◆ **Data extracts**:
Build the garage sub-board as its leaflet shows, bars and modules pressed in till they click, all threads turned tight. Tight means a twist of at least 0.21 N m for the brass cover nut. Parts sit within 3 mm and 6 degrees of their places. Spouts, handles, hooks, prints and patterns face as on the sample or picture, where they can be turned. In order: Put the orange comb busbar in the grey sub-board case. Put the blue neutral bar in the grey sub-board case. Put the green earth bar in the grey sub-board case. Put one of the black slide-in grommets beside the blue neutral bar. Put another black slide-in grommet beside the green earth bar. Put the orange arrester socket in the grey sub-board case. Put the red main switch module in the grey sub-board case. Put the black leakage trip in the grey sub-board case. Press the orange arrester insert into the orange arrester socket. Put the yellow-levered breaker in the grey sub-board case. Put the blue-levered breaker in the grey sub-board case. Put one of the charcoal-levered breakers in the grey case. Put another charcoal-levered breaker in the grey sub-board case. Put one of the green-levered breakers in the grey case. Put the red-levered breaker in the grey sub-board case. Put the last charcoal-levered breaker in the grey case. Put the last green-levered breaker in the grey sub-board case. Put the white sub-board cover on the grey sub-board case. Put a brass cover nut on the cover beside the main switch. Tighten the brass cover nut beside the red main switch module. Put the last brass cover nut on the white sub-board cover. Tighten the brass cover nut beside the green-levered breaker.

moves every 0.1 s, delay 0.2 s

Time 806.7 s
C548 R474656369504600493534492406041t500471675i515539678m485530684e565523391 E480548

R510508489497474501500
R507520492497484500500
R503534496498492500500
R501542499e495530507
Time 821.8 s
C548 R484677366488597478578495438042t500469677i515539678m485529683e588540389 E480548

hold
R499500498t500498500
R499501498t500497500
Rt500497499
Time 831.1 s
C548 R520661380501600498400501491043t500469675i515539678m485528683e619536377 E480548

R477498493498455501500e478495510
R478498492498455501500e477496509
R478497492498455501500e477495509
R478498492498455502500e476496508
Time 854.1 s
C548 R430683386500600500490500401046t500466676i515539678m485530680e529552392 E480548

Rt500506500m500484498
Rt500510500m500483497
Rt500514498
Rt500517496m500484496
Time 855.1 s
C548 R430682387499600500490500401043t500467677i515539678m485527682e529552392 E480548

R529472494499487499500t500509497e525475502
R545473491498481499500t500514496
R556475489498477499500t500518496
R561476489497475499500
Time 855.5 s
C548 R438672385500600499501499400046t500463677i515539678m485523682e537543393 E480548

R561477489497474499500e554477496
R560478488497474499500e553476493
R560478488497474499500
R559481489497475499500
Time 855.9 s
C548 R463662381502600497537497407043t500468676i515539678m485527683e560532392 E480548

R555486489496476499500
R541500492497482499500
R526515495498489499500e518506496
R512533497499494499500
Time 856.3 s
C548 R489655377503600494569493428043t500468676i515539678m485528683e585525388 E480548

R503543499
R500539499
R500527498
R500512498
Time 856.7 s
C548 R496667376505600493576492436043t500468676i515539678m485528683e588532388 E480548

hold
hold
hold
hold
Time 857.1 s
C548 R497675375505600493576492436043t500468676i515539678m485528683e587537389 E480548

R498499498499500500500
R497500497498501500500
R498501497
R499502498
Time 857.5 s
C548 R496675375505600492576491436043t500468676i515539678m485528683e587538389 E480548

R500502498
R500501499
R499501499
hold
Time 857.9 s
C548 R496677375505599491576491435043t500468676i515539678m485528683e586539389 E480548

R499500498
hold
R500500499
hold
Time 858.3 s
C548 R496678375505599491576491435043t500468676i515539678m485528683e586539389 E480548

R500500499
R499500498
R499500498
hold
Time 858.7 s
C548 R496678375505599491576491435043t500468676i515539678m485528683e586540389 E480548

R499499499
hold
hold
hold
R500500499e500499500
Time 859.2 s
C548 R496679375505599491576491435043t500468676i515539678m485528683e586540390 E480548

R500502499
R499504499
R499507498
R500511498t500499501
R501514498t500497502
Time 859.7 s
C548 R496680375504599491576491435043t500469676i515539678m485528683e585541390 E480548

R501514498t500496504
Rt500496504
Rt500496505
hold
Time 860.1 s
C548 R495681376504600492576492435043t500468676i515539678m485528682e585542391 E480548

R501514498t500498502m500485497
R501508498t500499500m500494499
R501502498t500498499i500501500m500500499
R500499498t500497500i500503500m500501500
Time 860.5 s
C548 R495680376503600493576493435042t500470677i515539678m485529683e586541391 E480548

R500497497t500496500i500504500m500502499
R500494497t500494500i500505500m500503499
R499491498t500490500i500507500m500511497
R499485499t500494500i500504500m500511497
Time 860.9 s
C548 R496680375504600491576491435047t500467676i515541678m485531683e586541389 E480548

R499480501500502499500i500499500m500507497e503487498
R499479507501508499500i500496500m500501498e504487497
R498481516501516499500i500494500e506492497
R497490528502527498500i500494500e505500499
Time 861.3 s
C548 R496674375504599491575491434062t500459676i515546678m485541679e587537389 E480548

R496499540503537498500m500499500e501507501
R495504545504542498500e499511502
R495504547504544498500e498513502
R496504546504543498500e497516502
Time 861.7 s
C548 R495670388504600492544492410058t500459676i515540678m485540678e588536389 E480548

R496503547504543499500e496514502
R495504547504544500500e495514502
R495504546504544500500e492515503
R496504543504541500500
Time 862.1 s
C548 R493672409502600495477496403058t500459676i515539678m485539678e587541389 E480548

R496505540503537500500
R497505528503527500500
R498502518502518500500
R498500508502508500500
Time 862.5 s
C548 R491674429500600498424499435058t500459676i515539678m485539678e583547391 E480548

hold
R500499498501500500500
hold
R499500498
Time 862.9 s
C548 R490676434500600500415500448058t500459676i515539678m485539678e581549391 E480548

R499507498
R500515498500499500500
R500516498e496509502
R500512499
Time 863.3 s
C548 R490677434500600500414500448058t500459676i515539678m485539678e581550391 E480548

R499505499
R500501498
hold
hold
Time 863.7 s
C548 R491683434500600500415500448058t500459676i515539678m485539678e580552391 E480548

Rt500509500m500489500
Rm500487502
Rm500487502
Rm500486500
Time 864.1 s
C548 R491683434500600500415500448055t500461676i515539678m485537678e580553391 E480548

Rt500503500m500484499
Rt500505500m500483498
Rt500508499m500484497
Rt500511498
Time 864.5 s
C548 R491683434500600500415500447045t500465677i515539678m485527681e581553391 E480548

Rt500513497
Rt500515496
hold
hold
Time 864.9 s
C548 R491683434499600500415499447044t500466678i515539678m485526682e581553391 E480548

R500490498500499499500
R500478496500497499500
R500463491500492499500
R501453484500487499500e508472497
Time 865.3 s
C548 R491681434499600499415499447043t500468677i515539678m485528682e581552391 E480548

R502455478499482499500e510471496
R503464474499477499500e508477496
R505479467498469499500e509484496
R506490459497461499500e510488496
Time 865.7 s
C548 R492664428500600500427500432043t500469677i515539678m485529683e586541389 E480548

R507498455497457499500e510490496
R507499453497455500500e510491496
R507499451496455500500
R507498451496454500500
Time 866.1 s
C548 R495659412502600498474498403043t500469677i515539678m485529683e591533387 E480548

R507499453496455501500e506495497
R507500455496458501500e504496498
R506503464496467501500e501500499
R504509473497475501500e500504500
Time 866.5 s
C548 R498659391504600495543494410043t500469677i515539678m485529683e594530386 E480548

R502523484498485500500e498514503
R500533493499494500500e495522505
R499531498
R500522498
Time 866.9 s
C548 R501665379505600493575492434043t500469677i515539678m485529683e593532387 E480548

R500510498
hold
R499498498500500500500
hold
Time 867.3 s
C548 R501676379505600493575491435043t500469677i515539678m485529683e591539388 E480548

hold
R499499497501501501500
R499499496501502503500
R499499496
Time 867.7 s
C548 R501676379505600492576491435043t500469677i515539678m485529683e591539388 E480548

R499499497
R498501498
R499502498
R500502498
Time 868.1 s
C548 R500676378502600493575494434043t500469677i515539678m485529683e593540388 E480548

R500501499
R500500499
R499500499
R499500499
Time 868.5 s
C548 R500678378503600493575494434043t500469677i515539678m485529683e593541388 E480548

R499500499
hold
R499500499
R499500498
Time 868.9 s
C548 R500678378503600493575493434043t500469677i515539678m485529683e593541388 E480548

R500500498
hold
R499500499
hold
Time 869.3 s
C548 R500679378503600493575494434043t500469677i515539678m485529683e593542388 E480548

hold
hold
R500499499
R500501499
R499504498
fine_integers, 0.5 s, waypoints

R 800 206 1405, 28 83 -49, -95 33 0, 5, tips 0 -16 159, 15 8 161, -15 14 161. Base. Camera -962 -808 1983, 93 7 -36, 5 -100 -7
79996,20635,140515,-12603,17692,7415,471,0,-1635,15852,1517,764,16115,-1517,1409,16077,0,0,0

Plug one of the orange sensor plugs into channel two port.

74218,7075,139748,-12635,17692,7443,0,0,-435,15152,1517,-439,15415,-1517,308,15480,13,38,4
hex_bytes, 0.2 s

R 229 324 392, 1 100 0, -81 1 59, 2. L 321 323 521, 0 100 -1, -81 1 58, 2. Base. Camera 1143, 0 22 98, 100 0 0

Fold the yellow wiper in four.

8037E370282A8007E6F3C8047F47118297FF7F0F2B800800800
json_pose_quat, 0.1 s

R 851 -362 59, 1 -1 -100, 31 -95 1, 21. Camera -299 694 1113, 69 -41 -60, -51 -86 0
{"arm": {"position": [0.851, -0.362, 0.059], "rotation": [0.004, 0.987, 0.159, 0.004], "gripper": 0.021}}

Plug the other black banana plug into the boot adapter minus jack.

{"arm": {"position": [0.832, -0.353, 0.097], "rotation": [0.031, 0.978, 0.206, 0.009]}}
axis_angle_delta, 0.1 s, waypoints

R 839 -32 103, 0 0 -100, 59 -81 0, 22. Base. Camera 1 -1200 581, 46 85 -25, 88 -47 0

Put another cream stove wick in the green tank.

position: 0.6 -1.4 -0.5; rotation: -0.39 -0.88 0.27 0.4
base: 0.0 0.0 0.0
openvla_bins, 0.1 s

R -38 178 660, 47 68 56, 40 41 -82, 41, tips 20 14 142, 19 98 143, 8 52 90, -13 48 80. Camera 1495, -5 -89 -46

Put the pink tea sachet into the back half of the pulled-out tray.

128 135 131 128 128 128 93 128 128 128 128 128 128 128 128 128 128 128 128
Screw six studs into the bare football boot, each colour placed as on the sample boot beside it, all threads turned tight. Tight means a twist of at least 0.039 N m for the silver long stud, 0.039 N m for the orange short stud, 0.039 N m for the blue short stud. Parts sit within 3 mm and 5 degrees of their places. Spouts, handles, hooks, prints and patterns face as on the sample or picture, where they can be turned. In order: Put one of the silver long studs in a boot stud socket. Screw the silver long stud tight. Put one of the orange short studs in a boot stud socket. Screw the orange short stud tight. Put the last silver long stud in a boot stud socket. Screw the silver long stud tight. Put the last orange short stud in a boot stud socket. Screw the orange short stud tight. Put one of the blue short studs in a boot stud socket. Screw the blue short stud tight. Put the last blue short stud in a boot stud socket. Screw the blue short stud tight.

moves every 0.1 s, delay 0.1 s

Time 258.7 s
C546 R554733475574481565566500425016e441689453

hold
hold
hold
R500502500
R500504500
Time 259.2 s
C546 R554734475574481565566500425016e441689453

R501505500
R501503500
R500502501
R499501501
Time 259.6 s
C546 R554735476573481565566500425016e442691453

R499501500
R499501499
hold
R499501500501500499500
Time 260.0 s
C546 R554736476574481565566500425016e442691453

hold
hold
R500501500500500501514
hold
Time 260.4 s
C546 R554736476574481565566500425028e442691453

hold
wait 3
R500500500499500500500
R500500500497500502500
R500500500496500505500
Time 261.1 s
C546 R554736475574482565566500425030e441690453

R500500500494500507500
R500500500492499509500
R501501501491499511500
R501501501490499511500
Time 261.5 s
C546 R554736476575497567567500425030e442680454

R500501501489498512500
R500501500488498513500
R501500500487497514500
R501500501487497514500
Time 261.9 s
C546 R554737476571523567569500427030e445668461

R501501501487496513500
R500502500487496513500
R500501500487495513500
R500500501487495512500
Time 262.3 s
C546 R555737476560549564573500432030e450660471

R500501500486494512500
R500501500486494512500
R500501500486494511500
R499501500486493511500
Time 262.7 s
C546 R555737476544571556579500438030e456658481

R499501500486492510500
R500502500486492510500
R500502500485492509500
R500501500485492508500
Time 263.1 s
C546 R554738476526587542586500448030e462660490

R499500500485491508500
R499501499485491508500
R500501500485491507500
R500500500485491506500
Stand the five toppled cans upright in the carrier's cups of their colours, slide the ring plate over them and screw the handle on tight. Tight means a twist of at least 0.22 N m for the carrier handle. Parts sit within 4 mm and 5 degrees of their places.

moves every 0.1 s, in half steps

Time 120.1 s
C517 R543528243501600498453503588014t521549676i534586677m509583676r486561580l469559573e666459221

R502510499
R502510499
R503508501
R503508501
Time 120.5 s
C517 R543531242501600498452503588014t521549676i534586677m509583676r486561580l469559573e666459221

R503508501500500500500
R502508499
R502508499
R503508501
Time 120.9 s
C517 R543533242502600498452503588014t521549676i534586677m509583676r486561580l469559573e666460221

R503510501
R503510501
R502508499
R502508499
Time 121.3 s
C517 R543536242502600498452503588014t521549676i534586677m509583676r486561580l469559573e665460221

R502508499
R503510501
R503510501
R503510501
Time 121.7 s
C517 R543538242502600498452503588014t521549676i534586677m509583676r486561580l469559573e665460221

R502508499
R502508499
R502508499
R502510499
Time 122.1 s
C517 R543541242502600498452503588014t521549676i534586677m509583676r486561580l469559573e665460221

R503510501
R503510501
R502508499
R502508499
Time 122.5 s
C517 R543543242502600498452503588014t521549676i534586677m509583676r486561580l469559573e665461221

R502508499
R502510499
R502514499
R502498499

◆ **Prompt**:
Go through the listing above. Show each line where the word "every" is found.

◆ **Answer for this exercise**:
moves every 0.1 s, delay 0.2 s
moves every 0.1 s, delay 0.1 s
moves every 0.1 s, in half steps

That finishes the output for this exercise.